Search code examples
algorithmlanguage-agnosticstring-comparisonstring-matchinglevenshtein-distance

Getting the closest string match (with possibly very different string sizes)


I am looking for a way to find the closest string match between two strings that could eventually have a very different size. Let's say I have, on the one hand, a list of possible locations like:

Yosemite National Park

Yosemite Valley

Yosemite National Park Lodge

Yosemite National Park Visitor Center

San Francisco

Golden Gate Park San Francisco

Paris

New York

Manhattan New York

Hong Kong

On the other hand, I have multiple sentences like:

  1. "I proposed to my wife on the 12th of November 1984, during a crazy downpour in the middle of Yosemite in California"
  2. "I love to walk my dog in Central Park, New York"
  3. "I love Hong Kong"

Now say I would like to extract the location from these set of sentences I would I proceed to do that? I know about the Levenshtein distance algorithm but I'm not quite sure it will work efficiently here, especially because I have many more locations and many more sentences to try and match. I guess what I would love to have is a matching score of some sort for each location so that I can pick the one with the highest score, but I have no idea on how to compute this score.

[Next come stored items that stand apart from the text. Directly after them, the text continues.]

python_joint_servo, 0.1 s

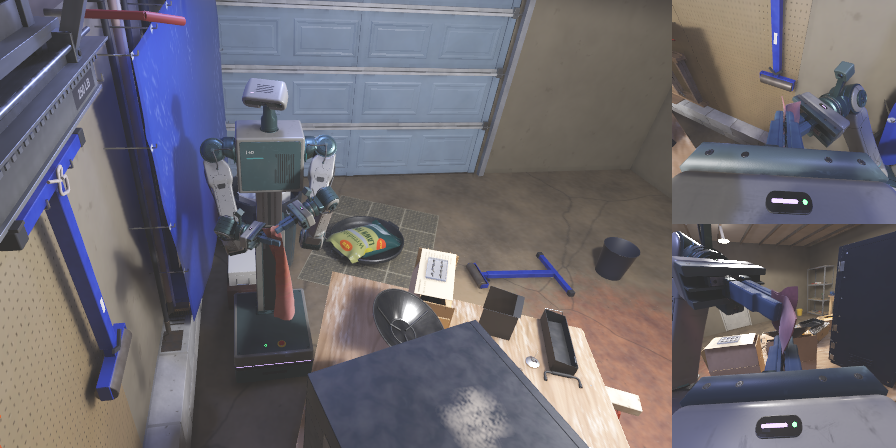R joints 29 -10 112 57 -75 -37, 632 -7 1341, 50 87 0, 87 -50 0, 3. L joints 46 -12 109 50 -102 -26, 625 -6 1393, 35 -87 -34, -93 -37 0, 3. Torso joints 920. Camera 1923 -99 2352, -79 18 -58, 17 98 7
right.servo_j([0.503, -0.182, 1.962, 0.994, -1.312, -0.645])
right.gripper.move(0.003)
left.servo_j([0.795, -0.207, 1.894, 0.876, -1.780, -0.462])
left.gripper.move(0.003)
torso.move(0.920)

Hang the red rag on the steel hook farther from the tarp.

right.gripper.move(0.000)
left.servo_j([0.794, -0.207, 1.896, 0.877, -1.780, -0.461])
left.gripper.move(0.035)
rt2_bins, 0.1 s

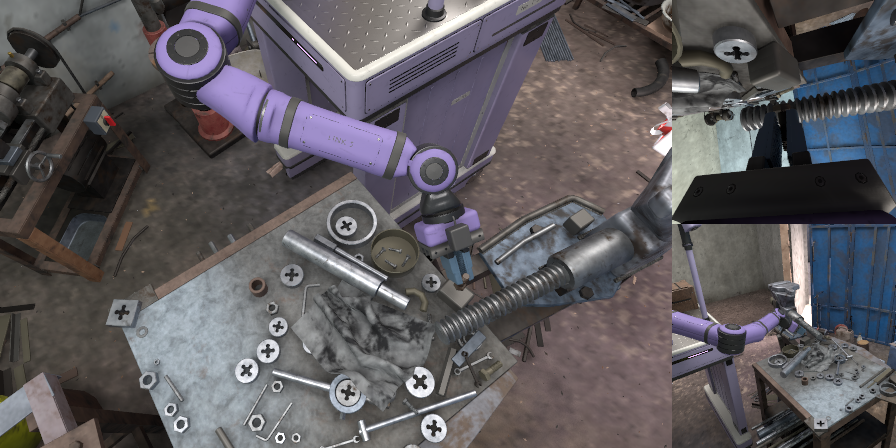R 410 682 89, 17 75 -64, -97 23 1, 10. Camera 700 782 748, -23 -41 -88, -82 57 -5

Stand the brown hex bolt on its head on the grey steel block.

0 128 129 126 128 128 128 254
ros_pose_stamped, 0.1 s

Do you guys have any idea of how to do that? Or perhaps even an implementation or python package?

Thanks in advance


Solution

  • For jobs like this, you'd typically use a pipeline of processing something on this general order:

    1. remove "noise" words (aka "stop words") like "a", "an", "the", "is", and so on. If you look around a bit, you can find various lists of stop words to filter out.
    2. create a vector space model of each "document" in your corpus.
    3. Create a vector space model of a query.
    4. compute something like the TF-IDF or cosine distance between a query vector and each candidate document vector.
    5. Choose the highest score as representing the most likely match.

    References

    1. Onix stop word list
    2. NLTK stop word list
    3. vector space model
    4. cosine similarity
    5. cosine similarity
    6. tf-idf
    7. tf-idf vs. cosine similarity

    I should probably add that this sort of pipeline is more often used when you have a much larger number of documents, and each document individually is considerably larger as well. Since the "documents" and "queries" are represented exactly the same way, it's also useful/usable for cases where you want to categorize and group documents--that is, find how similar documents are to each other.